Without question Tadeusz Nowak reached the height of his poetic powers in a series of poems
he called psalms (Psalms for Home Use, 1959; Psalms, 1971; and New Psalms, 1978). Although
they form a distinctive group with common characteristics, it is hard to see what could possibly
connect them with the lofty verses of the Book of Psalms. Having said that it can be argued that they
belong to a Polish tradition of psalms developed by Kochanowski, Kochowski and Krasiński. The
Polish psalms come in two varieties, those with sweeping visions of national history and identity,
and the homely, or more personal, in focus and tone.

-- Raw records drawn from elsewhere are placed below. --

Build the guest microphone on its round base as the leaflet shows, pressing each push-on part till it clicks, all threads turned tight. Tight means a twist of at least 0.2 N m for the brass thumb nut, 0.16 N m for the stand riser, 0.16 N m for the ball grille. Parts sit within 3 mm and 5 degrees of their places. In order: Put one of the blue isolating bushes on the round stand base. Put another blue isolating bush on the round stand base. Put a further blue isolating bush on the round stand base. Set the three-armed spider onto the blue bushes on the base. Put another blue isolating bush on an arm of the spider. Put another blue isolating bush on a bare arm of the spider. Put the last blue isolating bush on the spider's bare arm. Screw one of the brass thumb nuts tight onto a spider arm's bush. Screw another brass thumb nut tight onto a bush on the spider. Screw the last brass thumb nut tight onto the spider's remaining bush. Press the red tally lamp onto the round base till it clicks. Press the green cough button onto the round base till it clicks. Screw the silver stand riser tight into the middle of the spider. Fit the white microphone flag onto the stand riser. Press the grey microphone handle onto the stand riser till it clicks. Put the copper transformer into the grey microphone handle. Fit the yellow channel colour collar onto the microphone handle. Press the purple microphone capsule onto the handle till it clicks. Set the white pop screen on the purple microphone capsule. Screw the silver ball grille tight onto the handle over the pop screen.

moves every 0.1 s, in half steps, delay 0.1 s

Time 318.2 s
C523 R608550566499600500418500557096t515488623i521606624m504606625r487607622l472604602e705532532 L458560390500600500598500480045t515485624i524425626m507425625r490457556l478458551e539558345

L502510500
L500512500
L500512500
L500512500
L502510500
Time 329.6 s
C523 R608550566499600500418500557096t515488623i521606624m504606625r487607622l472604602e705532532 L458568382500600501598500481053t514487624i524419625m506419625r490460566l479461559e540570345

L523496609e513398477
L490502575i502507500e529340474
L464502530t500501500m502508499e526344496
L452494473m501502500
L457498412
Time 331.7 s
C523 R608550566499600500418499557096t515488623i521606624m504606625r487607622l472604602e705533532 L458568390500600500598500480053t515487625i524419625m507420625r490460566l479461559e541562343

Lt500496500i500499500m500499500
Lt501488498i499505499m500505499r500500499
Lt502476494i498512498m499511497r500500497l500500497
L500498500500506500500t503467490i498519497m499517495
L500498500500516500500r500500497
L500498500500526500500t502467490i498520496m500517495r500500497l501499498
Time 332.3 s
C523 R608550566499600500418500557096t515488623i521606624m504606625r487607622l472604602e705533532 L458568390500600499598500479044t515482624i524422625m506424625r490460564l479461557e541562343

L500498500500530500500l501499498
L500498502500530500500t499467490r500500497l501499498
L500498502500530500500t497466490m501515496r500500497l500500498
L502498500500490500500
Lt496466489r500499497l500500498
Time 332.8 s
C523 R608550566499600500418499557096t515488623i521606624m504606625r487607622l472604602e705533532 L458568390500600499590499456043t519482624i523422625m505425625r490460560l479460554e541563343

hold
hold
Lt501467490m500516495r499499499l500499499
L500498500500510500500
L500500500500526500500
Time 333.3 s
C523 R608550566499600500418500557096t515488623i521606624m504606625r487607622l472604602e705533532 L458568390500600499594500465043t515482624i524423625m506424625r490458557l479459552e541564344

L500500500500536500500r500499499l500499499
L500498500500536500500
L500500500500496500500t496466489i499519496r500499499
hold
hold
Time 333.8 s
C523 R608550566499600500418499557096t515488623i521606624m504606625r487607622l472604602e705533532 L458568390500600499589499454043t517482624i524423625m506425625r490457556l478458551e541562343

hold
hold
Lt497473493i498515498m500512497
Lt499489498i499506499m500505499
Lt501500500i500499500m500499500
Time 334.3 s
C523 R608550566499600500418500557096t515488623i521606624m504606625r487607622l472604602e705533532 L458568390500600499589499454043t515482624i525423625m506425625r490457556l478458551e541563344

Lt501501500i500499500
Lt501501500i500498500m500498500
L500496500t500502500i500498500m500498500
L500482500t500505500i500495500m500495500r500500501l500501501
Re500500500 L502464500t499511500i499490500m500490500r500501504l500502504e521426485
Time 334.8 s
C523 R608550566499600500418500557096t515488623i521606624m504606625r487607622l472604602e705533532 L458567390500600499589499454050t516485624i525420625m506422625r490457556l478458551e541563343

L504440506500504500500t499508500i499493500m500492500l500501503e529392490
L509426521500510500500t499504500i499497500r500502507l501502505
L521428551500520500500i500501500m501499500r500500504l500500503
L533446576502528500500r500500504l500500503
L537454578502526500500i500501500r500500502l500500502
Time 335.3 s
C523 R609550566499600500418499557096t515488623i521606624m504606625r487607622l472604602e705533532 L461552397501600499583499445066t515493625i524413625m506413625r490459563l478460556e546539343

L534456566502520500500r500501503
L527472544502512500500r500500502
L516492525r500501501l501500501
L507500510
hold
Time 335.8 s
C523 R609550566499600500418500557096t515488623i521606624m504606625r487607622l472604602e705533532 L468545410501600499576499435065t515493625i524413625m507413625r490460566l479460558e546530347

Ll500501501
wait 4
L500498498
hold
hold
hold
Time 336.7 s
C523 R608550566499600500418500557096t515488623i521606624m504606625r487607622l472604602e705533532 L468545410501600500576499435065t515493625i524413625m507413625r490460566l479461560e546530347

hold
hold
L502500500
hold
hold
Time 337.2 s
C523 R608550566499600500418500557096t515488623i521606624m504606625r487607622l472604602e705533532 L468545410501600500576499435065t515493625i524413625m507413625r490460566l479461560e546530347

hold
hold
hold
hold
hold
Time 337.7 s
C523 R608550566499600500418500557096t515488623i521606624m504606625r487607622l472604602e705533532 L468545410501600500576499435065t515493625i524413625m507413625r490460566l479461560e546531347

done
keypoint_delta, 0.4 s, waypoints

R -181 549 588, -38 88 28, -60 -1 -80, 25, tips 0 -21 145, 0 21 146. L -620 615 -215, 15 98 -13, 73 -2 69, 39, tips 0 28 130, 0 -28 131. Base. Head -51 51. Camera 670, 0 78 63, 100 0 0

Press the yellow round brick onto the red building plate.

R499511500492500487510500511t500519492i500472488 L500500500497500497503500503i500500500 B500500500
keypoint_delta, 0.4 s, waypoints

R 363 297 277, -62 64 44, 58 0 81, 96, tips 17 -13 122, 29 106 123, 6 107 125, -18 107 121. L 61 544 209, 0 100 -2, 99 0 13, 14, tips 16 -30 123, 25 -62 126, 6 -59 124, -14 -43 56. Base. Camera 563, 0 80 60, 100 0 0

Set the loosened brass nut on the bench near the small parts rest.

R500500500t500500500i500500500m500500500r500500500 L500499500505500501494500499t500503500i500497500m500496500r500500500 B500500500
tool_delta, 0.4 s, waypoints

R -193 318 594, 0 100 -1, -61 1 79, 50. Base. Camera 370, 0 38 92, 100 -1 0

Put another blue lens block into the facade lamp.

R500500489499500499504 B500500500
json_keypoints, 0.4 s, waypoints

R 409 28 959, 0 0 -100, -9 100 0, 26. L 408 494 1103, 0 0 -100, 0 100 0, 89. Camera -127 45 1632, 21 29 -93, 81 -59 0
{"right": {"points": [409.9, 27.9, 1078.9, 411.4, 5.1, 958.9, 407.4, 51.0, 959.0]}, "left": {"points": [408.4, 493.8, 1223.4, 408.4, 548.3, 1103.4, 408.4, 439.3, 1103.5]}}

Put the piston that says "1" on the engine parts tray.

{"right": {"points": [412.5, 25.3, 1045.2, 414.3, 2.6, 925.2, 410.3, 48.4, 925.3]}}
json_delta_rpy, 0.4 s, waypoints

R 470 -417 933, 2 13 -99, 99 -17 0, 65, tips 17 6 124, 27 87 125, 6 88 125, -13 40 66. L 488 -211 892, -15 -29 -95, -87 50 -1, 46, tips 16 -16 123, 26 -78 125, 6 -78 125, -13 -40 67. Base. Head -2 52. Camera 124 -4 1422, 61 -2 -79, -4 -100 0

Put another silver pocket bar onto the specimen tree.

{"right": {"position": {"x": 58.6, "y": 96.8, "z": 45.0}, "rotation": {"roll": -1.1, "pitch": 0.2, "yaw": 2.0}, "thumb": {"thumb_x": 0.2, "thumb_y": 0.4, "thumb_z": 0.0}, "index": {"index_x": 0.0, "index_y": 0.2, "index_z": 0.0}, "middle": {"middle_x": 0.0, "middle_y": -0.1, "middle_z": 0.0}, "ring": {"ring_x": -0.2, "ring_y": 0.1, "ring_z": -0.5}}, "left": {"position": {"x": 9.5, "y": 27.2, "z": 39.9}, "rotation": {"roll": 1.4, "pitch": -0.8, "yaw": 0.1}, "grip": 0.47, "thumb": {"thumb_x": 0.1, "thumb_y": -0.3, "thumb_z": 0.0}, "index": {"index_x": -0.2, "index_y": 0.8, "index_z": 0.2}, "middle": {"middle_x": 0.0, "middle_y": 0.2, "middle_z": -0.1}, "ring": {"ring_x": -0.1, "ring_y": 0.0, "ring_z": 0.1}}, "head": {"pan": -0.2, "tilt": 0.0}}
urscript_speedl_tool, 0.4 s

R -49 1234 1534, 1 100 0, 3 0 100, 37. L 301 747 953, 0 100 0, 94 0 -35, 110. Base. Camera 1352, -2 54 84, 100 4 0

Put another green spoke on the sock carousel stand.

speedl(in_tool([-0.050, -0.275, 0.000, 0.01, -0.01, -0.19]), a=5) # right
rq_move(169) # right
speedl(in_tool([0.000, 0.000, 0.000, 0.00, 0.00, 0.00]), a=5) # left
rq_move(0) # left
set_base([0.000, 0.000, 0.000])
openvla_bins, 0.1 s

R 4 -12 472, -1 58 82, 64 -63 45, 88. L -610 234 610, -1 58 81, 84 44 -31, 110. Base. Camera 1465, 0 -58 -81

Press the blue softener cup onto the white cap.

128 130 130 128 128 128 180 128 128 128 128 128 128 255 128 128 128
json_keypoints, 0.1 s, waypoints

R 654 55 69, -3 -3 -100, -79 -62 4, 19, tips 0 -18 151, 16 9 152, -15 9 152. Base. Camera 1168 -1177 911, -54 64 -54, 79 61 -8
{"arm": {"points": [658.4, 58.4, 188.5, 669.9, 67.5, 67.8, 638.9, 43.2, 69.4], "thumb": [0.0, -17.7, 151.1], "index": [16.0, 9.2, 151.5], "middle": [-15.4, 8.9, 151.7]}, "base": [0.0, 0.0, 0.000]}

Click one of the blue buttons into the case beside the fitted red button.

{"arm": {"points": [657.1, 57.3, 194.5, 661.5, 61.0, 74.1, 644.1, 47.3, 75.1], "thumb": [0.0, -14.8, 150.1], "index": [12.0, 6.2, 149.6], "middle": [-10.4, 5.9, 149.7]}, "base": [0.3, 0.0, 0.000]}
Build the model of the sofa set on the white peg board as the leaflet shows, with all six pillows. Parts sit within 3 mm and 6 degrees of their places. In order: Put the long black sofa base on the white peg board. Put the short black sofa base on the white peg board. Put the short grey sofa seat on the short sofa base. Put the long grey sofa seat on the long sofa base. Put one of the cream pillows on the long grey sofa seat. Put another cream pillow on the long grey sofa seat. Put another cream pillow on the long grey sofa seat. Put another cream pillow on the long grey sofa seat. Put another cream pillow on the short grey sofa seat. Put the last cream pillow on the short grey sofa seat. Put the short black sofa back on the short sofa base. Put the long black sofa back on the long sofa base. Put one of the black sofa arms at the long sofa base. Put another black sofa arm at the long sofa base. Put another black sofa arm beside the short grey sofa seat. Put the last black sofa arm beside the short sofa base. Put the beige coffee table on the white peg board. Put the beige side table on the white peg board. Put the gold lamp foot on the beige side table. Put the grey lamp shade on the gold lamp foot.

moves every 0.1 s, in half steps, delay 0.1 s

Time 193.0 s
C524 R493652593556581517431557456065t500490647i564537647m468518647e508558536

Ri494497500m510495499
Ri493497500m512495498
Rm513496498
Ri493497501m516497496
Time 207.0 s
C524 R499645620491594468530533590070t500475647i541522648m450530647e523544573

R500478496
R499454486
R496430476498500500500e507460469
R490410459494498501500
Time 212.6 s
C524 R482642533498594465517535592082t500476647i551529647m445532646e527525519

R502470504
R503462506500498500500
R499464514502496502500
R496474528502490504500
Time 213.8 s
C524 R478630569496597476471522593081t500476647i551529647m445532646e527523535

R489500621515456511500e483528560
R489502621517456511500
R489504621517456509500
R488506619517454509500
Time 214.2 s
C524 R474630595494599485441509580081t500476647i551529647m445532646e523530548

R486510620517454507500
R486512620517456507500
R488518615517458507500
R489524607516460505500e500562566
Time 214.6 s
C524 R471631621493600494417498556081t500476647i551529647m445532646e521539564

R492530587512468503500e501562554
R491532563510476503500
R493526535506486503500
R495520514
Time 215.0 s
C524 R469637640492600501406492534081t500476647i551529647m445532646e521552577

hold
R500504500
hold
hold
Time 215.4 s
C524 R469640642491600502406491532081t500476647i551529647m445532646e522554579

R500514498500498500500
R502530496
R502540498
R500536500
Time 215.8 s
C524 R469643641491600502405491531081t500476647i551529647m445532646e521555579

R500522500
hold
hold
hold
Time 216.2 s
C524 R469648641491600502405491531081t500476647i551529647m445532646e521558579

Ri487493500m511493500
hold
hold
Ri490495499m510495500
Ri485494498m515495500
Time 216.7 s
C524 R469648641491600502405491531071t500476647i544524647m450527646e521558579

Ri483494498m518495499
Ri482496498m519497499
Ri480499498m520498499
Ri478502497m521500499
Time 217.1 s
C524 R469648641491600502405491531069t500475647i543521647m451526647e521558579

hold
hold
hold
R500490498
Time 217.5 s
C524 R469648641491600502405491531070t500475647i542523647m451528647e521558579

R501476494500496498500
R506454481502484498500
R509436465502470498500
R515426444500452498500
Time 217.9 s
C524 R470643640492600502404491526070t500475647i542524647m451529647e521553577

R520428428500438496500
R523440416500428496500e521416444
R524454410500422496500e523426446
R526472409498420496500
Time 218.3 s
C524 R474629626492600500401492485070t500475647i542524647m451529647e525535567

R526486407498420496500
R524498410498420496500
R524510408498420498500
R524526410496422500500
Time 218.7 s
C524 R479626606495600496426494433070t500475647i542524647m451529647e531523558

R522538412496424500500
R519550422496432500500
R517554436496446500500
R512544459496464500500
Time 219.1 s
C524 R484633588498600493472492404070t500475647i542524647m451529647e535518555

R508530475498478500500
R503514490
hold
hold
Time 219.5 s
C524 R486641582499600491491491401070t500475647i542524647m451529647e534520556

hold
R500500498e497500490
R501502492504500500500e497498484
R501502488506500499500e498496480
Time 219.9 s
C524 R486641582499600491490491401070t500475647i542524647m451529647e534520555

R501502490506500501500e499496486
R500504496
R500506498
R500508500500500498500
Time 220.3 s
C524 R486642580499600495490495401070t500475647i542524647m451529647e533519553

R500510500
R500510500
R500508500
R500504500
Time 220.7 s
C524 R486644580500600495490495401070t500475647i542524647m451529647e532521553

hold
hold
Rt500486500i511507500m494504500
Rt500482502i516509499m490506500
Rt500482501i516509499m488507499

Nowak rarely mentions the grand themes, yet
when he does so his utterances are pregnant with meaning (though with no touch of the messianic
fervour typical of the Polish psalms). His Psalms for Home Use are decidedly ‘homely’ in the sense
of being personal and private (even autobiographical), and because they exhibit a mind of the
common people from the country. If there is any connection between Nowak’s Psalms and their
Biblical prototype it is maintained not so much by the occasional literary allusion as by the casting
of the characters in the poems in the role of modern psalmists. Like King David, they know they
are sinners, and that knowledge imparts to their ‘psalms’ the candidness of a cry from the depth.